- Хорошо, я займусь. После доклада у Глинского прошу немедленно ко мне. Всё равно, до утра не спать.
- Есть, господин коллежский асессор! - ответил я, заметив возвращающихся из вагона солдат.
Поручик Глинский оказался двухметровым хлыщом с недовольным лицом аристократа и тонкими щёгольскими усиками над верхней губой. Он, поминутно позёвывая, расспросил с пятого на десятое Семёна и подпоручика Хованского, что прибыл на место происшествия, после чего, даже не осведомившись о состоянии здоровья раненых, ушёл досыпать, свалив написание подробного рапорта на подчинённого, хотя тому ещё доставало отправлять караульную службу до утра.
А вот околоточный надзиратель, как назвал его Семён, с продольной широкой серебряной лычкой на погонах и просто-таки выдающимися седыми бакенбардами удивил.

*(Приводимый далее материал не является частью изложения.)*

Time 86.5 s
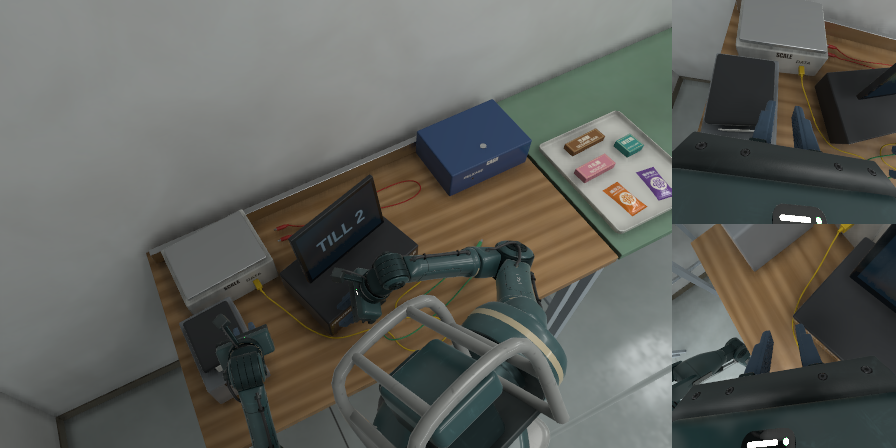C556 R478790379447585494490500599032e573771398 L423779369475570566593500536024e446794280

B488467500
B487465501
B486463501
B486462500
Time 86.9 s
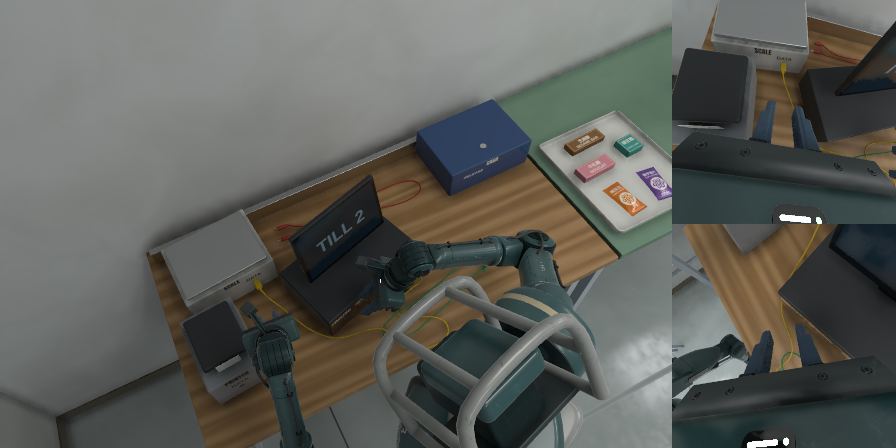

Он потащил меня и ефрейтора к вагону, где уже было целое отделение полицейских нижних чинов, светили три керосиновые линейные лампы и пространство вокруг места преступления было вытоптано в ноль.

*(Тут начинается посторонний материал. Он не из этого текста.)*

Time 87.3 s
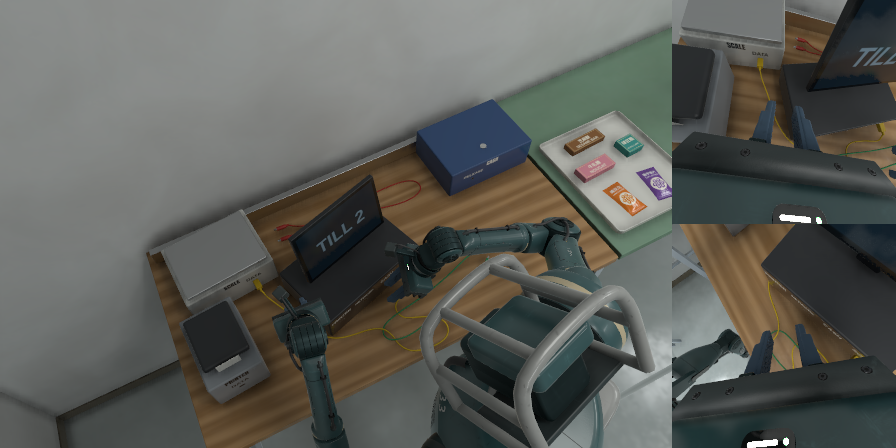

Околоточный дотошно заставил повторить рассказ Семёна о произошедшем, затем опросил меня, всё время досадуя, что супостаты даже не коснулись замков и печатей с пломбами фабрики.
- Мелок взломщик пошёл, али и вовсе дезертиры поживиться пытались.
К мелким шероховатостям и нестыковкам тем не менее он не стал придираться, так как имущество казённое всё же оказалось в полной сохранности. Станционный плотник с помощью молотка, досок и такой-то матери уже залатал дыры в товарном вагоне.
А в скучном выражении лица надзирателя явственно читалось, что вся эта катавасия с попыткой ограбления воинского эшелона ему ну никак не в масть. Более чем уверен, местное начальство прочтёт лишь отписку, в которой не будут упомянуты никакие нижние чины, а только лишь доблестные и храбрые сотрудники златоустовской полиции, грудью вставшие на защиту государственного добра. Кое-что в мире остаётся неизменным в любую эпоху...
Мы же с Семёном были отпущены на все четыре стороны с напутствием от владельца генеральских бакенбард:
- Не балуй, значица!
До своего вагона мы с Семёном дошли в полном молчании. Поднявшись в тамбур, я протянул санитару руку:
- Спасибо, Сёма. Век не забуду.
- Так я чё, я ничё, для обчества оно лучше будет. Да и Фёдор с Глебом от трибунала отвертятся.
- То-то и оно. Не рассчитал я, надо было поумнее.
- Не переживай, Гаврила. Случилось как случилось. На всё воля Господня. Значится, сегодня правда на твоей стороне была, - вот такая нехитрая философия.
Как странно, общаясь с Семёном запросто, не замечал его способностей. А тут, послушав доклад ефрейтора подпоручику, чуть не прослезился. Каков слог! И куда исчезли все эти "чё", "ничё" и прочие местечковые загибы?
Размышляя о метаморфозах ефрейторского языка, тихонько приоткрыл дверь в сестринский вагон. Пахло карболкой и спиртом. Не сильно, но так, что с мороза я пустил слезу, а затем не сдержался и чихнул.
Из врачебного закутка высунулась седая голова Вяземского.
- А, это ты, Гаврила? Прошу ко мне...
На стол в каморке Ивана Ильича было несколько бланков, исписанных мелким каллиграфическим почерком, на титуле которых типографским способом было выведено "Скорбный листъ".